2. The automotive sunroof processing platform as described in claim 1, characterized in that, Each of the mold components includes a mold, a first positioning component, and a second positioning component. The mold, the first positioning component, and the second positioning component are all connected to the rotary table. The first positioning component and the second positioning component are respectively located on two sides of the mold that are arranged opposite to each other along a first direction. The side of the mold away from the rotary table is used to abut against the skylight edging area of the ceiling.
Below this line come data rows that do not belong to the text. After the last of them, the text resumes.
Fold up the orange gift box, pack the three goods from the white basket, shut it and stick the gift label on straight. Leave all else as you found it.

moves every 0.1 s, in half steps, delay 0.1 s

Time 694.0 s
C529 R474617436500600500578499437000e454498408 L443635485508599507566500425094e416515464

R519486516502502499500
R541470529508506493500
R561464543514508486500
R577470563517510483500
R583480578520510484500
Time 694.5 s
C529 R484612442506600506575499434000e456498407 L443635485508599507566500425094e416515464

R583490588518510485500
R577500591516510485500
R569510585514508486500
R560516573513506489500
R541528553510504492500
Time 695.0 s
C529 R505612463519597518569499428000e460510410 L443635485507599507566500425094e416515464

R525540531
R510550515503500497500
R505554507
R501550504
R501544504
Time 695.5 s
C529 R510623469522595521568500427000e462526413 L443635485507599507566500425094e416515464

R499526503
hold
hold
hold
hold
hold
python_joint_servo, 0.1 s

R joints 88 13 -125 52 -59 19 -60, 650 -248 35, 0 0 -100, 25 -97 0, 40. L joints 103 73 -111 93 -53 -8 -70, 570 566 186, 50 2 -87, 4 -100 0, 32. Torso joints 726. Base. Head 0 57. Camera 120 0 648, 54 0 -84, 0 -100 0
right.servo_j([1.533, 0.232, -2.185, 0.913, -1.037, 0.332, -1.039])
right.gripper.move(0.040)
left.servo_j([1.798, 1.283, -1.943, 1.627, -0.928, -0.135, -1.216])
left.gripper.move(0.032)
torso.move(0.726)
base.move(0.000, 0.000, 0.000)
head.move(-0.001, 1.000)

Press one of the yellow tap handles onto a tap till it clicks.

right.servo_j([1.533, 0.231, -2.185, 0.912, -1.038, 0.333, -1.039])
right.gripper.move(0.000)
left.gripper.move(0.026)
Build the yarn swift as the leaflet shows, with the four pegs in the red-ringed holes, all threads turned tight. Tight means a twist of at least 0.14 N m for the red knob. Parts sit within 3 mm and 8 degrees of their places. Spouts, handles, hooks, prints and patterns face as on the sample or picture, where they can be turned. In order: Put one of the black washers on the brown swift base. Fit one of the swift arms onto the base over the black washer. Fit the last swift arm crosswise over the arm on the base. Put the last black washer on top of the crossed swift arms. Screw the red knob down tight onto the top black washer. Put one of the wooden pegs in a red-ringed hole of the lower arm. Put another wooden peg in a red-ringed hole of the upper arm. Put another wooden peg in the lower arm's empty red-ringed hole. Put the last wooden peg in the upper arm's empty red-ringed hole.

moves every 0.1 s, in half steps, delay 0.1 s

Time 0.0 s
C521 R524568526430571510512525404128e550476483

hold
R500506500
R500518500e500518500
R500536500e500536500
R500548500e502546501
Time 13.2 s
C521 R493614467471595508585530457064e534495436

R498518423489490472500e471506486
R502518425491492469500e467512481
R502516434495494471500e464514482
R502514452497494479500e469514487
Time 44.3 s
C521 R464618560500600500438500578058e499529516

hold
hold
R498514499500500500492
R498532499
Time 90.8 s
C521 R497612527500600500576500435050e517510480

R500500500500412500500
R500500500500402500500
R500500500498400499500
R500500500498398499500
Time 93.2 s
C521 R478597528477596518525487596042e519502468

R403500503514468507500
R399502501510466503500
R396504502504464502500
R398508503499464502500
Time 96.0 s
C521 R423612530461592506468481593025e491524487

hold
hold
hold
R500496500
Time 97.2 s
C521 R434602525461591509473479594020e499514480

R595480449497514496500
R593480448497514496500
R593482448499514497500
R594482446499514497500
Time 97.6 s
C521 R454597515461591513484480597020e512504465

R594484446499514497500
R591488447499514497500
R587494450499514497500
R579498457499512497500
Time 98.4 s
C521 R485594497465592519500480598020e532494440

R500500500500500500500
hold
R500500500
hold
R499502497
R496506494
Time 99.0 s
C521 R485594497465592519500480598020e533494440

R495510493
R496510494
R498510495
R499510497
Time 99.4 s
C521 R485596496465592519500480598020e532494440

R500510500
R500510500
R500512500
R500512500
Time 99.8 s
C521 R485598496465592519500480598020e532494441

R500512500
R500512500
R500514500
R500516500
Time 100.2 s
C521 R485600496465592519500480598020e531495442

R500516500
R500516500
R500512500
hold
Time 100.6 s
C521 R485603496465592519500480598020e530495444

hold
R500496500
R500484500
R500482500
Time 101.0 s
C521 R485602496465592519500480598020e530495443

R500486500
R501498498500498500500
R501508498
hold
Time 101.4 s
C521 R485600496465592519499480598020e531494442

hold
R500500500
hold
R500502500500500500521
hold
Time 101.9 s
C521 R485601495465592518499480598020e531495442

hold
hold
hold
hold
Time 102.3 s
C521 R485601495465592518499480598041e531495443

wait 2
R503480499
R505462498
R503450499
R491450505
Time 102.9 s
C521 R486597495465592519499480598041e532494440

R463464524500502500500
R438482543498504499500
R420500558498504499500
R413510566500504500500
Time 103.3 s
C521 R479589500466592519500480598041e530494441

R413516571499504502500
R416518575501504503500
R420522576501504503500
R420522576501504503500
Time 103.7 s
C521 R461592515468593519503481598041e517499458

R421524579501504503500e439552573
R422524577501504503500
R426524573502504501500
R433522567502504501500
3. The automotive sunroof processing platform as described in claim 2, characterized in that, The number of mold assemblies is four, with two mold assemblies respectively disposed on two opposite sides of the rotary table along the second direction, and the remaining two mold assemblies respectively disposed on two opposite sides of the rotary table along the third direction, wherein the first direction, the second direction and the third direction are perpendicular to each other.
4. The automotive sunroof processing platform as described in claim 1, characterized in that, Each of the mold components is detachably connected to the rotary table.
5. The automotive sunroof processing platform as described in claim 3, characterized in that, The workbench includes a base and a support frame connected to each other. The rotary table is rotatably mounted on the support frame. A clearance space is formed between the rotary table and the base to avoid the mold assembly. The positioning mechanism is movably mounted on the base.
6. The automotive sunroof processing platform as described in any one of claims 1 to 5, characterized in that, The automotive sunroof processing platform also includes a first driving component, which is connected to the worktable and is drively connected to the rotary table, so that the first driving component can drive the rotary table to rotate relative to the worktable.
7. The automotive sunroof processing platform as described in any one of claims 1 to 5, characterized in that, The number of the positioning mechanisms is multiple; The plurality of positioning mechanisms include a first positioning mechanism and a second positioning mechanism, wherein the first positioning mechanism and the second positioning mechanism are disposed opposite to each other on both sides of the worktable along a first direction; And / or, The plurality of positioning mechanisms include a third positioning mechanism and a fourth positioning mechanism, which are arranged opposite to each other on both sides of the worktable along a third direction.
8. The automotive sunroof processing platform as described in any one of claims 1 to 5, characterized in that, The workbench is provided with a guide rail, and the bracket is provided with a slider. The automotive sunroof processing platform also includes a second driving component. The slider is slidably engaged with the guide rail. The second driving component is connected to the workbench and is drively connected to the bracket, so that the second driving component can drive the slider to move relative to the guide rail through the bracket.
9. A processing equipment for automobile sunroofs, characterized in that, The automotive sunroof processing equipment includes an automotive sunroof processing platform as described in any one of claims 1 to 8, and the automotive sunroof processing equipment further includes: A conveying and securing robot is used to convey the reinforcement to the ceiling and restrict the movement of the reinforcement relative to the ceiling; A rolling edge robot is used to perform edging processing on the skylight edging area of the ceiling. A welding robot is used to perform welding processing on the skylight welding area of the roof. The hemming robot and the welding robot are arranged circumferentially along the worktable.
10. The automotive sunroof processing equipment as described in claim 9, characterized in that, The automotive sunroof processing equipment also includes a transport robot, which is used to transport the sunroof to a position where it can contact or separate from the mold assembly.